No olvidarlo, por favor, se trata de aplicarle a China, el gigante que tanto molesta a Donald Trump y a quienes representa, el tan recurrente tratamiento de las “revoluciones de colores”, puesto de moda en el actual arsenal injerencista y hegemonista Made in USA.
El propio presidente de los norteamericanos no se ha ocultado para intentar sumar puntos contra Beijing.
En los primeros días de los sospechosos estallidos violentos contra una ley de posible extradición de reclusos hongkoneses a China revocada poco después, declaró que en Hong Kong la gente “deseaba la democracia ante un poder que se la niega”; las mismas “aspiraciones” que atribuye a Guaidó en Caracas, o a la señora Jeanine Áñez en La Paz.
Al final, la verdad desborda el saco. Desestabilizar Hong Kong es un bocado plenamente apetecible para los segmentos ultraconservadores que estiman a China, junto a Rusia, los dos oponentes claves contra los planes absolutistas gringos con respecto al resto del orbe.
Se trata, en concreto, de un ataque contra la integridad territorial de la potencia asiática y su política de “un país, dos sistemas” mediante la cual se ha ido logrando la reunificación nacional frente al despojo colonial que sufrió la extensa y poblada nación en siglos pasados. Como se recuerda, Hong Kong retornó de manos británicas a China en 1997.
Para Beijing, por tanto, la actividad subversiva alentada por Washington y varios de sus aliados foráneos, incluido el propio Londres, se asume como una agresión contra el pueblo chino, su soberanía y su derecho a una patria integrada, única y próspera.
Así, las autoridades chinas reiteraron por estos días sus advertencias a la Casa Blanca sobre la desembozada complicidad de sus diplomáticos con los planes desestabilizadores puestos en marcha en Hong Kong, y rechazó asimismo la interferencia de Gran Bretaña en los asuntos internos del gigante asiático, materializada, entre otras cosas, en la cadena de “declaraciones irresponsables” sobre cuanto viene aconteciendo en aquel, su ex territorio colonial.

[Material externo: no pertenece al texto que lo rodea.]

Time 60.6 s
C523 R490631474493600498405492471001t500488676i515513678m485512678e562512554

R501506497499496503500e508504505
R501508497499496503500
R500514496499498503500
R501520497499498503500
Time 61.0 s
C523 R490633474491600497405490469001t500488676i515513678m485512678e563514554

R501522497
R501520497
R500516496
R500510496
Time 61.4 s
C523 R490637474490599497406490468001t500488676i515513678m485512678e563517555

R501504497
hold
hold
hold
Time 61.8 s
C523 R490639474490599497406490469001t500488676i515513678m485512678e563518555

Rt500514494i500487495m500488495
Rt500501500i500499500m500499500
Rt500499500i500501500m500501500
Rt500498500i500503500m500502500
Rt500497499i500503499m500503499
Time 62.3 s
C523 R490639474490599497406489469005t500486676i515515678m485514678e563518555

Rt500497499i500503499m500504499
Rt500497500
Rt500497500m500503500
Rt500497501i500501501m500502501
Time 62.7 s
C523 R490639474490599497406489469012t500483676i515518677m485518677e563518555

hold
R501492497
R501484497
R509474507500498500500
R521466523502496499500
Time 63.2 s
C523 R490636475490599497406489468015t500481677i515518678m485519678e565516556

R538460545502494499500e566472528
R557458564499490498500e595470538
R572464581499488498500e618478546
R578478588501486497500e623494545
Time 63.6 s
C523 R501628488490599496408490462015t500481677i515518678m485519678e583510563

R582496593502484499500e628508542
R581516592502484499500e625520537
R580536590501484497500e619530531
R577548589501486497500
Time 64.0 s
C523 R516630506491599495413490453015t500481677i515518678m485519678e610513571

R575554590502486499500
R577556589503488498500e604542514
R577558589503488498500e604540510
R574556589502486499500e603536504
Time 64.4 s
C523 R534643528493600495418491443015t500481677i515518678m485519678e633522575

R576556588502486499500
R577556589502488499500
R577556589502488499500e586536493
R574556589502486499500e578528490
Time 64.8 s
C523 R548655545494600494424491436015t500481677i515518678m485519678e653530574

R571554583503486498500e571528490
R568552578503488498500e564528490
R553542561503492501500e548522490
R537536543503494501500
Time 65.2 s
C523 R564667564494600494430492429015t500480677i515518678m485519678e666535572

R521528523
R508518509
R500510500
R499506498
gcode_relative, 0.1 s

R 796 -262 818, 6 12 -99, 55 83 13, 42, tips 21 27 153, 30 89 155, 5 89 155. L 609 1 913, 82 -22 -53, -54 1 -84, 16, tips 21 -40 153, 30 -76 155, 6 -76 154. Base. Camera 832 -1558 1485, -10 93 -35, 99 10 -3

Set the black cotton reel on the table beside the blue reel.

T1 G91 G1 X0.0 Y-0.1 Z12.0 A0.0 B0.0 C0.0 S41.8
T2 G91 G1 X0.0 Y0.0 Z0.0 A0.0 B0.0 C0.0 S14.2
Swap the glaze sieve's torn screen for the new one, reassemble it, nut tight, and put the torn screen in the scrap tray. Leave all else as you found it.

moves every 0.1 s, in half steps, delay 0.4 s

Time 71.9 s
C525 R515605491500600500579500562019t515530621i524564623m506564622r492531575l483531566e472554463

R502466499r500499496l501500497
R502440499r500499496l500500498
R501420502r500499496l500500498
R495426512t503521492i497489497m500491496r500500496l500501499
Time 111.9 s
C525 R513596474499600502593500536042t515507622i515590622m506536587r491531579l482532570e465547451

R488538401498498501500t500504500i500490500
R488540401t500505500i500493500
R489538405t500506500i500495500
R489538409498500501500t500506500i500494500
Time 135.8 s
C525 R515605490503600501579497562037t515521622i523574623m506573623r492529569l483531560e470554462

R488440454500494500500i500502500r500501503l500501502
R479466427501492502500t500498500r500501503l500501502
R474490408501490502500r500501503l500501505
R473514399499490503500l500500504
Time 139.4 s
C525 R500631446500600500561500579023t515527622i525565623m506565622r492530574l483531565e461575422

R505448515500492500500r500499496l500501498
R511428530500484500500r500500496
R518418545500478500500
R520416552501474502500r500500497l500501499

De manera que a pesar del diluvio mediático hegemonista en torno a la “sublevación popular” hongkonesa, la realidad injerencista se impone, con más razón cuando este fenómeno ya no es una excepción, sino una regla, dentro del accionar de quienes son enemigos acérrimos de la cordura, el respeto y la decencia en el complicado escenario de las relaciones internacionales.